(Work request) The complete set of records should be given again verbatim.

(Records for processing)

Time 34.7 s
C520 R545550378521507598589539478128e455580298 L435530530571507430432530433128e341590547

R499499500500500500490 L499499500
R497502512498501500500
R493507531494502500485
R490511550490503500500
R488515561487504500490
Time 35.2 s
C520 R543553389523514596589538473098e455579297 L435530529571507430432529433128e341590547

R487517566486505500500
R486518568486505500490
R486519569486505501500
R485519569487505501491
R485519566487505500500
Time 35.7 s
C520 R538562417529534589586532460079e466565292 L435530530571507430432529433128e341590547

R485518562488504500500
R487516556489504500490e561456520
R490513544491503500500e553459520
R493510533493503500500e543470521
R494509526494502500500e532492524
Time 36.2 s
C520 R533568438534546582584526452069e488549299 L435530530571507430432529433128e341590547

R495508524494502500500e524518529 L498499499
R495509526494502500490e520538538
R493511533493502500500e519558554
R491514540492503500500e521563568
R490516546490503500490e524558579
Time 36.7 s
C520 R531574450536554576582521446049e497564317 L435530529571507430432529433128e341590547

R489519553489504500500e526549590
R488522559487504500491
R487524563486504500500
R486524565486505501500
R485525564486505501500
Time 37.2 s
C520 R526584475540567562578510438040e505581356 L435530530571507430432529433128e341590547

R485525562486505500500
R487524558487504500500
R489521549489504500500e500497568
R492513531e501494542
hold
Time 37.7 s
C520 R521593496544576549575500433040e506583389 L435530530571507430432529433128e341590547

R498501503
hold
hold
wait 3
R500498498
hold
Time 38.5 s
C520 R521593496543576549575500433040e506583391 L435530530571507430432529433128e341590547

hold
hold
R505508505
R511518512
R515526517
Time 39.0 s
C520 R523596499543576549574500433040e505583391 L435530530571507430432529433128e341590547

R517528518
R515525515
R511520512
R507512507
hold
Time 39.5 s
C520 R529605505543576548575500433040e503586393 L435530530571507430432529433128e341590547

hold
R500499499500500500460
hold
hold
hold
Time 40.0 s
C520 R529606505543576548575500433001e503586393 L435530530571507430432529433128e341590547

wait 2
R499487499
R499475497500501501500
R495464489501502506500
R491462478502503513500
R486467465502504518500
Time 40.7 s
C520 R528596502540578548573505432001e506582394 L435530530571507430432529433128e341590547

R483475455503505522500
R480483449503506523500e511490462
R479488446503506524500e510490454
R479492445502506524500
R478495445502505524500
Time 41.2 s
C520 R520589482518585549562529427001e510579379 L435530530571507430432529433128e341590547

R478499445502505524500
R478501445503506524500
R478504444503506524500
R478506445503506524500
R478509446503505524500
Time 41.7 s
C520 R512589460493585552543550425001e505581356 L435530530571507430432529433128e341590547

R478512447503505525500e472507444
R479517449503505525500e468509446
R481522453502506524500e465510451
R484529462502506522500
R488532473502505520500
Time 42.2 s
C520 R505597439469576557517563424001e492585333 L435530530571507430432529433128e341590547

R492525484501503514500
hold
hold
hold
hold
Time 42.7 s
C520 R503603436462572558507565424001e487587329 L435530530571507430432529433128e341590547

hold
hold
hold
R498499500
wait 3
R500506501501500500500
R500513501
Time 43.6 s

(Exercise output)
Time 34.7 s
C520 R545550378521507598589539478128e455580298 L435530530571507430432530433128e341590547

R499499500500500500490 L499499500
R497502512498501500500
R493507531494502500485
R490511550490503500500
R488515561487504500490
Time 35.2 s
C520 R543553389523514596589538473098e455579297 L435530529571507430432529433128e341590547

R487517566486505500500
R486518568486505500490
R486519569486505501500
R485519569487505501491
R485519566487505500500
Time 35.7 s
C520 R538562417529534589586532460079e466565292 L435530530571507430432529433128e341590547

R485518562488504500500
R487516556489504500490e561456520
R490513544491503500500e553459520
R493510533493503500500e543470521
R494509526494502500500e532492524
Time 36.2 s
C520 R533568438534546582584526452069e488549299 L435530530571507430432529433128e341590547

R495508524494502500500e524518529 L498499499
R495509526494502500490e520538538
R493511533493502500500e519558554
R491514540492503500500e521563568
R490516546490503500490e524558579
Time 36.7 s
C520 R531574450536554576582521446049e497564317 L435530529571507430432529433128e341590547

R489519553489504500500e526549590
R488522559487504500491
R487524563486504500500
R486524565486505501500
R485525564486505501500
Time 37.2 s
C520 R526584475540567562578510438040e505581356 L435530530571507430432529433128e341590547

R485525562486505500500
R487524558487504500500
R489521549489504500500e500497568
R492513531e501494542
hold
Time 37.7 s
C520 R521593496544576549575500433040e506583389 L435530530571507430432529433128e341590547

R498501503
hold
hold
wait 3
R500498498
hold
Time 38.5 s
C520 R521593496543576549575500433040e506583391 L435530530571507430432529433128e341590547

hold
hold
R505508505
R511518512
R515526517
Time 39.0 s
C520 R523596499543576549574500433040e505583391 L435530530571507430432529433128e341590547

R517528518
R515525515
R511520512
R507512507
hold
Time 39.5 s
C520 R529605505543576548575500433040e503586393 L435530530571507430432529433128e341590547

hold
R500499499500500500460
hold
hold
hold
Time 40.0 s
C520 R529606505543576548575500433001e503586393 L435530530571507430432529433128e341590547

wait 2
R499487499
R499475497500501501500
R495464489501502506500
R491462478502503513500
R486467465502504518500
Time 40.7 s
C520 R528596502540578548573505432001e506582394 L435530530571507430432529433128e341590547

R483475455503505522500
R480483449503506523500e511490462
R479488446503506524500e510490454
R479492445502506524500
R478495445502505524500
Time 41.2 s
C520 R520589482518585549562529427001e510579379 L435530530571507430432529433128e341590547

R478499445502505524500
R478501445503506524500
R478504444503506524500
R478506445503506524500
R478509446503505524500
Time 41.7 s
C520 R512589460493585552543550425001e505581356 L435530530571507430432529433128e341590547

R478512447503505525500e472507444
R479517449503505525500e468509446
R481522453502506524500e465510451
R484529462502506522500
R488532473502505520500
Time 42.2 s
C520 R505597439469576557517563424001e492585333 L435530530571507430432529433128e341590547

R492525484501503514500
hold
hold
hold
hold
Time 42.7 s
C520 R503603436462572558507565424001e487587329 L435530530571507430432529433128e341590547

hold
hold
hold
R498499500
wait 3
R500506501501500500500
R500513501
Time 43.6 s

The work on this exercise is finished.